I think it is immoral for adults to withhold comprehensive sexuality education from young people; to make the determination that abstinence only sexuality education is sufficient to prepare young people for our complex and emotional sexual lives. I especially think it is immoral for that sexuality education to exclude the real possibility that a young person may identify as gay, lesbian, bi-sexual or transgender, and therefore keep those who do identify as GLBT in the closet.
For me a moral is an unprovable axiom, while ethics are behavioral guidelines, often based on morals. I believe in the inherent worth and dignity of every human being. I can’t prove it, it’s just something I feel and believe. Because of that moral, I think that is is ethical to be honest – we should not lie. One could arrive at the same ethic from a different moral.

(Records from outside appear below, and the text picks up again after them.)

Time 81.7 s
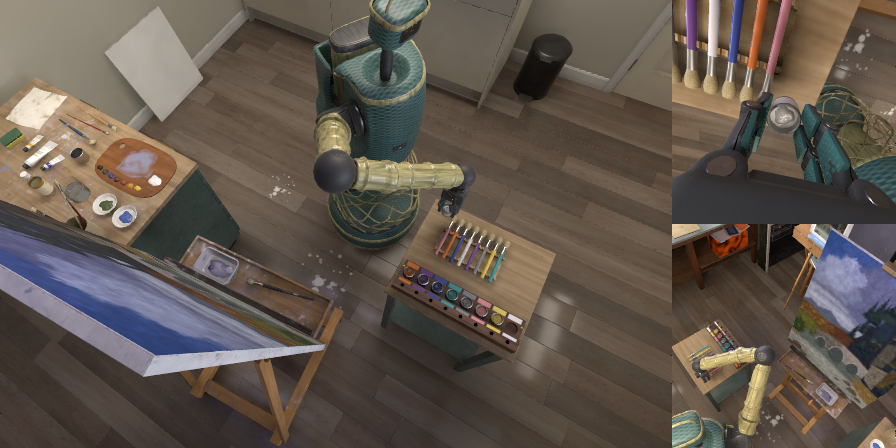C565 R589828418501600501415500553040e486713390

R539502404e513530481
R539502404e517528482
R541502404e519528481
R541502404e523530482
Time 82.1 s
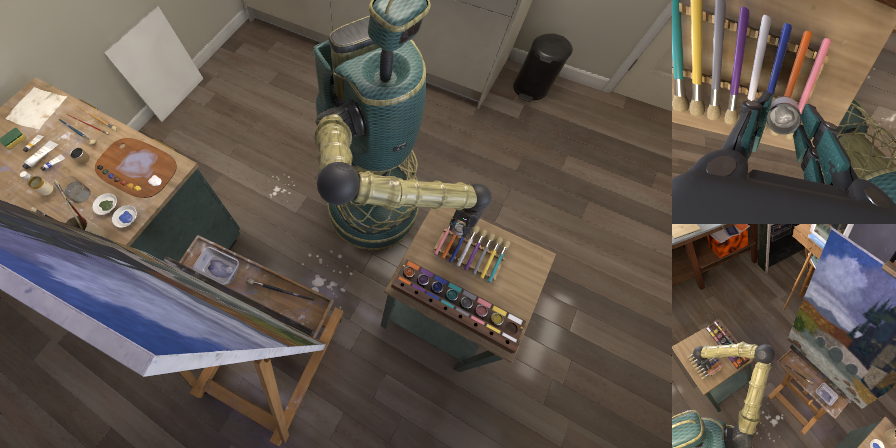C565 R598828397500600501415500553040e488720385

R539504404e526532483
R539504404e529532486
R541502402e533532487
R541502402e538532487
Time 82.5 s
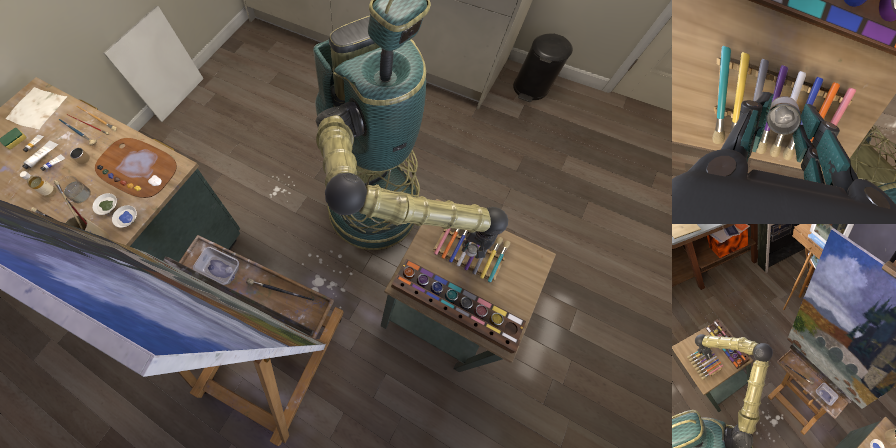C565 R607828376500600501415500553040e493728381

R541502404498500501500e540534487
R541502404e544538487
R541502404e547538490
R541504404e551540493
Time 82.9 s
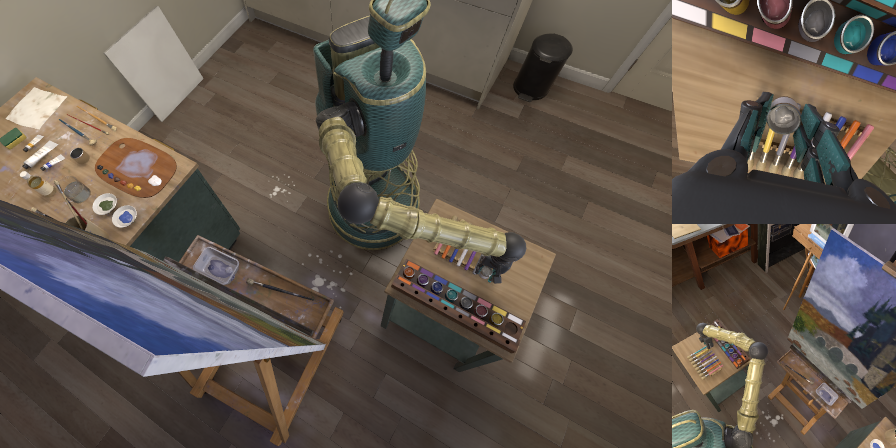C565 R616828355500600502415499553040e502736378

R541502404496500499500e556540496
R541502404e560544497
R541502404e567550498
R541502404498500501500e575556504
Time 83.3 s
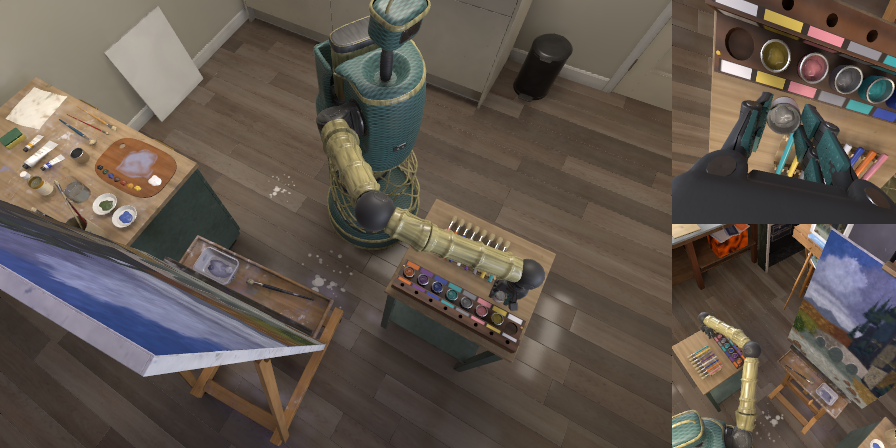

A belief that it is immoral to disobey a commandment of God, and God has commanded us not to lie still results in an ethic that supports honesty. Maybe this is word games, as Dorian suggests, but that’s how I use them.
And in day to day use I am far more sloppy. Unethical is bad and Immoral is really bad.
All that said, I don’t see anything inherently immoral or unethical about teenagers being sexually active. It may not always be wise, but it’s not necessarily wrong.
And I agree with Margaret the withholding potentially life saving information is fundamentally immoral.